Of what subject is your Professorship and what do you hope to achieve as a Professor at the Department of Women’s and Children’s Health?

My Professorship is of Reproductive Health and is a special effort to integrate education and research within the field. With a history as responsible program coordinator for the midwifery education and as vice-chancellor responsible to strengthen both education and research, through creating coherent academic environments, I have obtained experience that I believe our Department can gain from. I was the driving force in developing and implementing a web-based master education for midwives in Somaliland and Bangladesh that is expected to strengthen the midwife education, improve health care and over time decrease maternal and child mortality. I will continue to work with cross culture perspectives to strengthen sexual and reproductive health globally and locally through both education and research, which is necessary in order to face the challenges in society and the Agenda 2030 sustainability goals. I want to use my 15 years of experience of developing net-based leraning and education and hope to find overall department collaborations around it at KI. Women’s access to safe abortion and contraceptives is limited by laws, attitudes in society and the political will to invest in women’s prenatal health. Abortion is a direct consequence of unplanned pregnancies and can be prevented by accessible contraceptives and counseling. I want to continue contribute with new knowledge that shows what it takes to increase the number of caregivers that offer safe and effective health care for abortion and contraceptive counseling from a global perspective. My collaborators are researcher from McMaster University, Canada, University of Michigan, USA and the local Universities in Somaliland and Congo. The team is interdisciplinary with competence within the health system, health economy, health care, health care quality and clinical studies.

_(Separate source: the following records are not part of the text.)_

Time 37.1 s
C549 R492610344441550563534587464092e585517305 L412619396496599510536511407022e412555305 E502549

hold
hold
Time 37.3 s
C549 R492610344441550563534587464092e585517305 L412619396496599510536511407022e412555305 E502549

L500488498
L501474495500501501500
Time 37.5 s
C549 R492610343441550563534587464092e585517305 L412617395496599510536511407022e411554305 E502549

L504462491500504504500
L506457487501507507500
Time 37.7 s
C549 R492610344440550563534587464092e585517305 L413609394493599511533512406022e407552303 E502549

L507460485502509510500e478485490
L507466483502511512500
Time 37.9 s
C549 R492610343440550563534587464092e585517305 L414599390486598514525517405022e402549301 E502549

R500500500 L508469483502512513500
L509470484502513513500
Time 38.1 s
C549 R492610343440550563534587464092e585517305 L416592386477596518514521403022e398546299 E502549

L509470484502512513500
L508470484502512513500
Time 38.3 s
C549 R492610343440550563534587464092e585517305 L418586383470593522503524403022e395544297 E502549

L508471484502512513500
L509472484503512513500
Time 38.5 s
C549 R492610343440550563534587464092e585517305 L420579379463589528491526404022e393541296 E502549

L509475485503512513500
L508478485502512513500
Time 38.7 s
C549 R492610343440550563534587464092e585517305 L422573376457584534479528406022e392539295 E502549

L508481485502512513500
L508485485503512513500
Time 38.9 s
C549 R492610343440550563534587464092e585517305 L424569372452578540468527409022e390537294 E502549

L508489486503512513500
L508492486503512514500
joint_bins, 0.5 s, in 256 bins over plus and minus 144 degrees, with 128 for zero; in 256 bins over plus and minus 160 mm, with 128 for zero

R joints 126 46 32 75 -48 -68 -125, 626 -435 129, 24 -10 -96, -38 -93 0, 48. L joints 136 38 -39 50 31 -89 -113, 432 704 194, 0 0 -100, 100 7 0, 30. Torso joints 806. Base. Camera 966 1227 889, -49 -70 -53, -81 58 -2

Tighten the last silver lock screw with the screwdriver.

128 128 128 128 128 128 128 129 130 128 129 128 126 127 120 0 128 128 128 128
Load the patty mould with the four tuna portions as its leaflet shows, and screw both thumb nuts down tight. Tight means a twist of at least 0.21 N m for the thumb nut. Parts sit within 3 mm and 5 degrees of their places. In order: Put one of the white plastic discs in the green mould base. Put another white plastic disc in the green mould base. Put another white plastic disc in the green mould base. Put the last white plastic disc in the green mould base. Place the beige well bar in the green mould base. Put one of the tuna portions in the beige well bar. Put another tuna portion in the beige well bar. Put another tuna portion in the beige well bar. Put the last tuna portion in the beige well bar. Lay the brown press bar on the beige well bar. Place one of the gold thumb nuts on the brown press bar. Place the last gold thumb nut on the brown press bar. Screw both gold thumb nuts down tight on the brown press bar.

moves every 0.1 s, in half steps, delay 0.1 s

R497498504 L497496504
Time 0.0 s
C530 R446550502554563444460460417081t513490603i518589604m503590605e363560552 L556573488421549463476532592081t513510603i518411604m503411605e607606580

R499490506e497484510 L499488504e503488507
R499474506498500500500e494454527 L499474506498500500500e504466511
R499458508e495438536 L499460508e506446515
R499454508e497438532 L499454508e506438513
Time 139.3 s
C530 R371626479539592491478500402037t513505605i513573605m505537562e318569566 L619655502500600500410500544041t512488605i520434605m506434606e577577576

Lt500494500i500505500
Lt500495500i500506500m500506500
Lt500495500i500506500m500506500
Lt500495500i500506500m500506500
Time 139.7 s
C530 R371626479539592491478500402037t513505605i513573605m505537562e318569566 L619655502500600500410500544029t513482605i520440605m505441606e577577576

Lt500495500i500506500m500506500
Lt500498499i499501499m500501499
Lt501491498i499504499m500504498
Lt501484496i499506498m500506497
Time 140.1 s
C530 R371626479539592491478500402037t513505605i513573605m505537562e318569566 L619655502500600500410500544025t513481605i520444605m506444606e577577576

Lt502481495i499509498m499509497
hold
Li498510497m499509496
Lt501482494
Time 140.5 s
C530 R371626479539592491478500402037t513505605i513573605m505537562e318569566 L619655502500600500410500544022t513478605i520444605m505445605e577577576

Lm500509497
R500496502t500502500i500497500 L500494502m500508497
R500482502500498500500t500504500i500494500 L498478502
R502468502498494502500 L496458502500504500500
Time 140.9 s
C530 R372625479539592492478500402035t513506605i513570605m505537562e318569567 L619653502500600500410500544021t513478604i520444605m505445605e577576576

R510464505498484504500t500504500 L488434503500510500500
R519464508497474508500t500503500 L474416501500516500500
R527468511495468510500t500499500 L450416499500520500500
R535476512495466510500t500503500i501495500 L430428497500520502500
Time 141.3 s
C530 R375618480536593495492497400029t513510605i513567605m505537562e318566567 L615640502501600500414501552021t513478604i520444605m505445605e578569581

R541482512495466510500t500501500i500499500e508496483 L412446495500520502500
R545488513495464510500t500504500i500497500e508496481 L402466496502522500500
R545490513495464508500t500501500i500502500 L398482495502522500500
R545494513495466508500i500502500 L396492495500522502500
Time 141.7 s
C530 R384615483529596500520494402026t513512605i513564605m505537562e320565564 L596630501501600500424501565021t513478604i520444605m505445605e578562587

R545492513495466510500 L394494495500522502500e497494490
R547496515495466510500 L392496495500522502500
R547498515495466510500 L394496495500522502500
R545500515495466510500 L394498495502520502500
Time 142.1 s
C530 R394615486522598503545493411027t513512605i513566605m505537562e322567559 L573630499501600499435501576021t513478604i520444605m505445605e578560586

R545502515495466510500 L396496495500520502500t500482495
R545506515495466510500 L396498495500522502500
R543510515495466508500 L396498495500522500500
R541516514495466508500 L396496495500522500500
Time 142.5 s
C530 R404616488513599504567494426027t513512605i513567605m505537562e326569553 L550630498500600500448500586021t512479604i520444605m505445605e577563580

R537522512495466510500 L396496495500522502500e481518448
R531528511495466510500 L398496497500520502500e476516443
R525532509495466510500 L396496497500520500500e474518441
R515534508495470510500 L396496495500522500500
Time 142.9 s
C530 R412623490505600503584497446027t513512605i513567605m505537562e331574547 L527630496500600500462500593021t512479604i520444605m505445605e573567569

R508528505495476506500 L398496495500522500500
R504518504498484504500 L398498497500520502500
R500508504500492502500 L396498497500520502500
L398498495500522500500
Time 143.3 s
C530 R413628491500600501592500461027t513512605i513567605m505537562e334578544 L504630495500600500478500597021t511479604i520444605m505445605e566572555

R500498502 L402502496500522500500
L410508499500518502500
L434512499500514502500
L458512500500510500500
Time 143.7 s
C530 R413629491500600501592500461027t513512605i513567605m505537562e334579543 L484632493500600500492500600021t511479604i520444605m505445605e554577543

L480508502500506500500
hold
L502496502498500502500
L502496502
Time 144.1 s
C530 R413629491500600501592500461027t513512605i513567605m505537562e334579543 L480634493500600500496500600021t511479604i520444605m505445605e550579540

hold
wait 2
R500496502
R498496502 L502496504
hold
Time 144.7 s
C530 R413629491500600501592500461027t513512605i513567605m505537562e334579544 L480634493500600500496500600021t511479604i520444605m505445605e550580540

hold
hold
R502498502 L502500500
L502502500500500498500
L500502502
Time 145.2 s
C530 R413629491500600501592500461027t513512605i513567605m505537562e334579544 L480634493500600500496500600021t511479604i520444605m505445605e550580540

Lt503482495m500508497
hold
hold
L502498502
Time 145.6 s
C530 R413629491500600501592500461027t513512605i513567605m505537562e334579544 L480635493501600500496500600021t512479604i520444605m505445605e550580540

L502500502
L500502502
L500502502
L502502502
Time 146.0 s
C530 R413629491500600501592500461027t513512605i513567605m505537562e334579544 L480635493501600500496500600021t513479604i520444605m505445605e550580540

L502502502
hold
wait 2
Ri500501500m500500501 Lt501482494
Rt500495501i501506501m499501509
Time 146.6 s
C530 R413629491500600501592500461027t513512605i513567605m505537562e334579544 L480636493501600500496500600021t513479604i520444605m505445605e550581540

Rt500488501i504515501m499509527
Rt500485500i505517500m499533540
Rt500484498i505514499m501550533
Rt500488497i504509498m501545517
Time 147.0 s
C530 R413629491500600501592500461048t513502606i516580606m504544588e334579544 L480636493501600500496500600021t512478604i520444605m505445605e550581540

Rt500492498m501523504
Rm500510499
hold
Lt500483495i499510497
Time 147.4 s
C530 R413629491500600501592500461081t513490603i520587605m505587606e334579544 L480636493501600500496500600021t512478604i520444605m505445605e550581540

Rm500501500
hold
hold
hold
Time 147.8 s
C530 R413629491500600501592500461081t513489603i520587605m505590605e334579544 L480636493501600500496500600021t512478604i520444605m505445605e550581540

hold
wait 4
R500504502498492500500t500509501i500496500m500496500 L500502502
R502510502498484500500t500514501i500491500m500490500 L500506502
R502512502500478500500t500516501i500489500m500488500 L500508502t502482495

Do you have any hidden talents / leisure interests?

Our move to the USA has created more time for the family and opportunity for my children to combine school with sports. With two kids that play soccer and hockey, I use my leisure time driving and supporting them. It is very inspiring and uplifting to follow your kids in their respective sport and to watch them develop and adjust to new situations and social contexts. I grew up in Leksand, sort of a hockey Mecca, my husband works for Pittsburgh Penguins and some of our time is spent following their success and sometimes failures. I have started to play golf again (after 30 years) as a way to relax and spend time with my family.

Thank you very much for your answers and welcome as a Professor at KBH.